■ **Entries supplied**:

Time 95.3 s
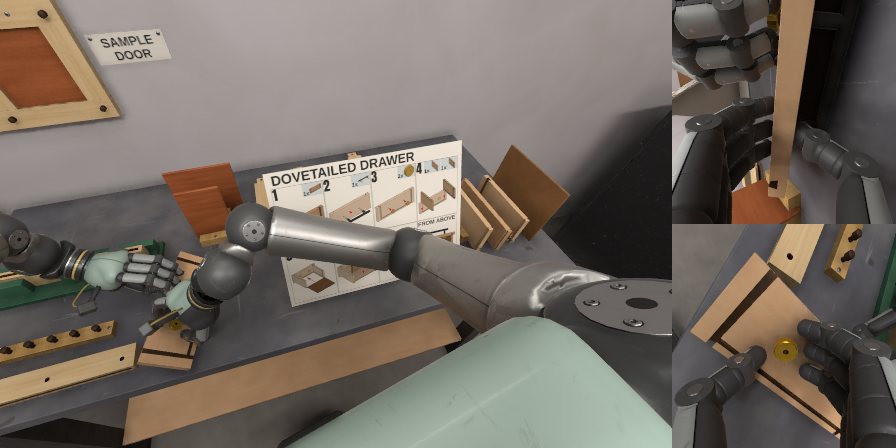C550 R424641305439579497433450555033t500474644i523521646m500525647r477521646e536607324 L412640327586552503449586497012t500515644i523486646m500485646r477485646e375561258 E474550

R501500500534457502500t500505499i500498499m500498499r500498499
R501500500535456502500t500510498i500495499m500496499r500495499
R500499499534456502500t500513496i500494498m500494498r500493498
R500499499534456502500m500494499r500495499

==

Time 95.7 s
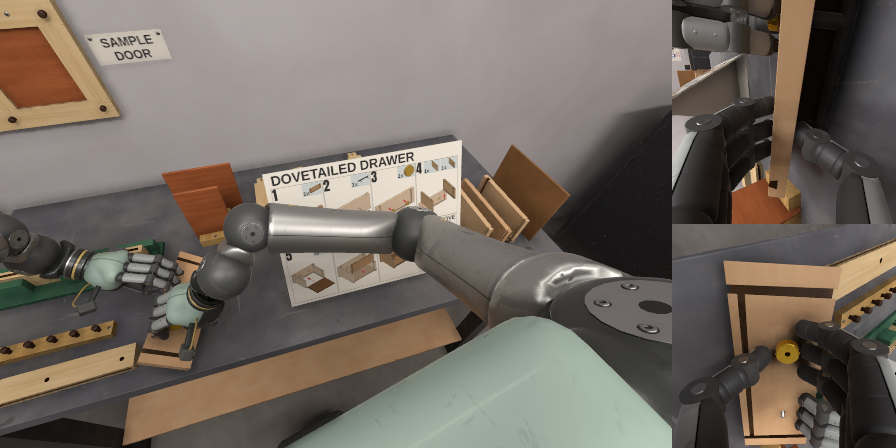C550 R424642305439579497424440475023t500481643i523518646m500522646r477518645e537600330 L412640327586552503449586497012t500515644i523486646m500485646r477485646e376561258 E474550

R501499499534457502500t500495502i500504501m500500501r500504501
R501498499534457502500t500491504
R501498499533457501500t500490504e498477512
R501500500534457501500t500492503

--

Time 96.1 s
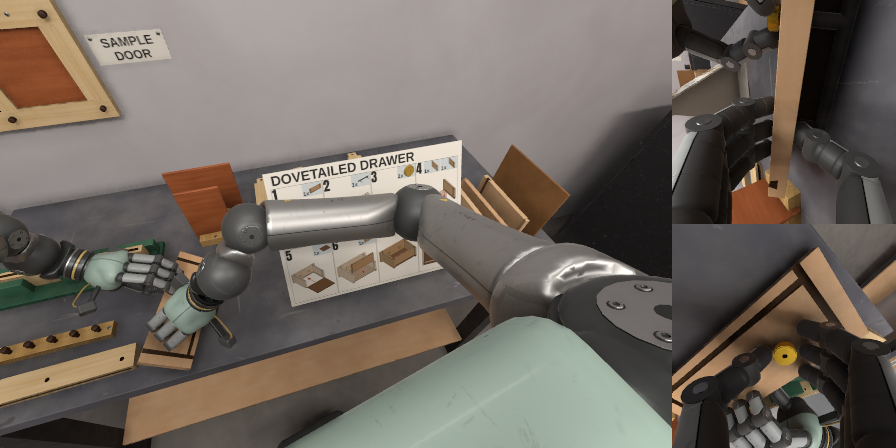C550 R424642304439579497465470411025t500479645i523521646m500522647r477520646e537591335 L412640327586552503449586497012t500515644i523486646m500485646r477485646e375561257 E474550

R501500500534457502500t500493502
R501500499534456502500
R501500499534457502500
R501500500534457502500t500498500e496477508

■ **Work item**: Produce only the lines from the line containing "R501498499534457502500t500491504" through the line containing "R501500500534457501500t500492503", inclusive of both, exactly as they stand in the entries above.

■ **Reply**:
R501498499534457502500t500491504
R501498499533457501500t500490504e498477512
R501500500534457501500t500492503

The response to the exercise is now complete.